You may not have noticed, but- in the 'good old days', there were public drinking fountains in many places(hence my choice of the 'little brown dog affair' moniker- a historical reference to a water fountain, not some 'strange' or even 'neurotic' eccentricity on my part).

Nowadays, access to public, free water is very limited (even in doctor's surgeries). Most people have to buy expensive bottles if they want a drink, and- oh no, how neurotic- carry them around!

This simple fact places a whole new view on the phenomenon. The idea that people who do it are 'neurotic' is not safe, and based more on doctor's or other observer prejudice (even if of the Balint-inspired touchy feely oh aren't I a reflective doctor type).

I thought the alleged 'objective' statistical quotes were hilarious. WHAT exactly are you claiming, and do you have the references to back up those claims? The Shrink may be eloquent, but substance matters over style.

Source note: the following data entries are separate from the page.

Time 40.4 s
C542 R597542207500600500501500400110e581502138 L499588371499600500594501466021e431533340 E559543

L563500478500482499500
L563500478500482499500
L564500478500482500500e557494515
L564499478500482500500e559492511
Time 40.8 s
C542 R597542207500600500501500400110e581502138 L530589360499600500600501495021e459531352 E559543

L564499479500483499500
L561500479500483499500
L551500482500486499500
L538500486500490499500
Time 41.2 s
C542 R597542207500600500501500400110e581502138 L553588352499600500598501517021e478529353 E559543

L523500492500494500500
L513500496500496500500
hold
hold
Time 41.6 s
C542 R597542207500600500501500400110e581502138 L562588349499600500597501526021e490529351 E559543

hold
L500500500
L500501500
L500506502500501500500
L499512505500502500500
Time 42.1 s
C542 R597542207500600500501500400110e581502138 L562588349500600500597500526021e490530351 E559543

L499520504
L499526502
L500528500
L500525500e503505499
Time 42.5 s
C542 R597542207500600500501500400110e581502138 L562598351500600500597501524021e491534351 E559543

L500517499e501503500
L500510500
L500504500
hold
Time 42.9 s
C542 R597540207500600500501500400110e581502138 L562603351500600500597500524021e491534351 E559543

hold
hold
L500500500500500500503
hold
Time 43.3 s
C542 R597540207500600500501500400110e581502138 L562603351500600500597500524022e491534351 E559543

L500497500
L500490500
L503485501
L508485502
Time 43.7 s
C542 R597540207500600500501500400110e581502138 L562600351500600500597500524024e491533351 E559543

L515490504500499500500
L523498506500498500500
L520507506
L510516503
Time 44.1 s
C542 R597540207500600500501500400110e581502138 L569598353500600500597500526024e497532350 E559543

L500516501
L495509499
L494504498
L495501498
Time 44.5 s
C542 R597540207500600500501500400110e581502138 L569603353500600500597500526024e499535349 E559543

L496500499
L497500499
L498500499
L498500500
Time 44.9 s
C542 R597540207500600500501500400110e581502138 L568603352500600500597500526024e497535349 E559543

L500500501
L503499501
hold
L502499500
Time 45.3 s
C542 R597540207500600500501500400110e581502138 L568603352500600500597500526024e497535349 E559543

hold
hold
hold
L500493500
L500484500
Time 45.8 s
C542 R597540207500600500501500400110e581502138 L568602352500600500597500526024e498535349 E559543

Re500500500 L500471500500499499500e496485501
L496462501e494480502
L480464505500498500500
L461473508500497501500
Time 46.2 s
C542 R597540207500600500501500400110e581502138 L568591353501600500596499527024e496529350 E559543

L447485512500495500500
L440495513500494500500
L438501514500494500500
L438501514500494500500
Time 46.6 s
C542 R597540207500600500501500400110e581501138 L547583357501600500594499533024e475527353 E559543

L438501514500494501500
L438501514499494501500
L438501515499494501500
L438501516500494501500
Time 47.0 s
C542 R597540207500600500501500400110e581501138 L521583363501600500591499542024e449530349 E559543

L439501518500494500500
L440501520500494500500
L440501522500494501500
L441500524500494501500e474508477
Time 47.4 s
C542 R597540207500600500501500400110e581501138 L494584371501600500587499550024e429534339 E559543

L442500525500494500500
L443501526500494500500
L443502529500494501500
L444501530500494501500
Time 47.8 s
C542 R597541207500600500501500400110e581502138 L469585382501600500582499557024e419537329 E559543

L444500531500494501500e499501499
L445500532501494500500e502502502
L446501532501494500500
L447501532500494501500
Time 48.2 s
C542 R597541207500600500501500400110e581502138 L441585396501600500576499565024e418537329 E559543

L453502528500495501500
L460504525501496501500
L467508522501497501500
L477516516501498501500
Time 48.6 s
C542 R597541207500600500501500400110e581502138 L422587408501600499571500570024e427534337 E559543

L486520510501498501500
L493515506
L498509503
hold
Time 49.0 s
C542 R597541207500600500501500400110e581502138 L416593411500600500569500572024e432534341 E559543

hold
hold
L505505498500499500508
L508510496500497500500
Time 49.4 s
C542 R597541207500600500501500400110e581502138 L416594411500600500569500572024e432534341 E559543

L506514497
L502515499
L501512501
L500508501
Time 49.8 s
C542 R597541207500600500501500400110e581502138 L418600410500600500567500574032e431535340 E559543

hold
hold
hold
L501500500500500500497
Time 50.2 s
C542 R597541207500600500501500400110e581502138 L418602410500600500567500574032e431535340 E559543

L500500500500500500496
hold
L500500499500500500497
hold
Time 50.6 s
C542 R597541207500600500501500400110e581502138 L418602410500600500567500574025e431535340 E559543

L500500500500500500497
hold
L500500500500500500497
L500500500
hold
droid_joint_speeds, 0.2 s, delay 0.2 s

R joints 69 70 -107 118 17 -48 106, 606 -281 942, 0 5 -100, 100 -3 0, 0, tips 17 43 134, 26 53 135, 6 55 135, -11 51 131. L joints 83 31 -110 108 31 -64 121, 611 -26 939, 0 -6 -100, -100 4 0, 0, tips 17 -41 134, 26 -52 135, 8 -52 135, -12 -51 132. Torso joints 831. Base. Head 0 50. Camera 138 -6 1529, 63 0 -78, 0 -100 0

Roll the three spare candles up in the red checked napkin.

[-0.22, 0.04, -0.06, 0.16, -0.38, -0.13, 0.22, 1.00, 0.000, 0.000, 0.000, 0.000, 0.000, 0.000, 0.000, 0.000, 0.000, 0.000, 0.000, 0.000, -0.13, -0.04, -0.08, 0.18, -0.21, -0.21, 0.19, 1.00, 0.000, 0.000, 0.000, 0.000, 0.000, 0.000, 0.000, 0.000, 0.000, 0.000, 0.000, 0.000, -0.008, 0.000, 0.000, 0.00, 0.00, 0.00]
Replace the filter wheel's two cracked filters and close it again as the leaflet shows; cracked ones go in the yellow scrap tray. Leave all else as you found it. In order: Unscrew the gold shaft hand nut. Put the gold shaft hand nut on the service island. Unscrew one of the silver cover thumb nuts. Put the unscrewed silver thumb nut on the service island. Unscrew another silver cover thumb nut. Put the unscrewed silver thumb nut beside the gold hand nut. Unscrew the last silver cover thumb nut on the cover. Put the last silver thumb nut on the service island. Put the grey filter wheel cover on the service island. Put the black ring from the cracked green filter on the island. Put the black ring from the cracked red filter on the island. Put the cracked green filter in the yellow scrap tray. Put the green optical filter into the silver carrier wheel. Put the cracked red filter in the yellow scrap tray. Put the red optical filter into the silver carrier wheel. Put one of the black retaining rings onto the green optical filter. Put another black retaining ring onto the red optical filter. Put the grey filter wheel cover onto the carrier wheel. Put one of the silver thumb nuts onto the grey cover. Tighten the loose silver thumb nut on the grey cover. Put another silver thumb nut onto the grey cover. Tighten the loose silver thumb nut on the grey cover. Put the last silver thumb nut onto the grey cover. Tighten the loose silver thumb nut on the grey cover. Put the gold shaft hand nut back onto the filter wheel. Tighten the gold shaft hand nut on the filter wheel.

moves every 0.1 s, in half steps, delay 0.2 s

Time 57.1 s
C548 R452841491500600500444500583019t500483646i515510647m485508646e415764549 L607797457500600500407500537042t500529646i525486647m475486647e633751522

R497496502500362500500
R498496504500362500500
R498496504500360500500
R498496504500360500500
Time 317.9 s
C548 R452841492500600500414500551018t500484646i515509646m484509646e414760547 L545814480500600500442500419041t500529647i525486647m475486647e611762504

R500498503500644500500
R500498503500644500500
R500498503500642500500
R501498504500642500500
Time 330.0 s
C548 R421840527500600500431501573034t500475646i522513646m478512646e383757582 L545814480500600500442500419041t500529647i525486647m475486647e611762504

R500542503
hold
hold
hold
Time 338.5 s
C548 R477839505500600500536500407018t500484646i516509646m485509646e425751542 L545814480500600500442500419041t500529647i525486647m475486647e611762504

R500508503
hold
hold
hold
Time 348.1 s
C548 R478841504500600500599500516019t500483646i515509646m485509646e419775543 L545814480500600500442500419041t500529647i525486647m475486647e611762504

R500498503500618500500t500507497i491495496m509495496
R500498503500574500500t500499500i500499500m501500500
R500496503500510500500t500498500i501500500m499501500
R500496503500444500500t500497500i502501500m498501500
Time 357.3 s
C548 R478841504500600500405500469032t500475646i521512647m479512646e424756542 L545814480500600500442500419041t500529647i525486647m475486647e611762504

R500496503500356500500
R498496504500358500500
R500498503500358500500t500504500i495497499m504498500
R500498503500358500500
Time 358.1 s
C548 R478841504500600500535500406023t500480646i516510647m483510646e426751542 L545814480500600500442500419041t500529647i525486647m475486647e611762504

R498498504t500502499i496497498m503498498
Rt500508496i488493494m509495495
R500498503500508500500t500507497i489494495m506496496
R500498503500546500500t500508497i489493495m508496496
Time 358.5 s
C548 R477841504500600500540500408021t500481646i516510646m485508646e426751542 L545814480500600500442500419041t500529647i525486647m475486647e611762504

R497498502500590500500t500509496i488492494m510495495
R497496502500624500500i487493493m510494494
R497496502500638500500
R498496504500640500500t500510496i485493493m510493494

I'm sorry if my 'challenging' has discomfited you. (Well, I'm not really). There is an air of smugness here which needs evaporating. How you treat your patients matter. They are not there to please you. If you were REALLY as reflective as you claim, you would understand the tendency to give authority to feelings of irritation, inherent in descriptions of patients as 'neurotic', are NOT scientific or medically viable. No matter how great liars or actors you might be, contempt and irritation are hard to disguise. It's likely your patient gets that they annoy you. That's potentially damaging to them, both because of their response to their contempt, and other ways you might treat them prejudicially.

I'm saying that you need to work out your OWN idiosyncracies, and not project them onto the patient (that goes for Dr Crippen too, by the way).

And actually, I feel sorry for those people, with untreated disorders causing excessive thirst, the most. They're screwed before they even get to tell you about it if they carry a water bottle into their consult.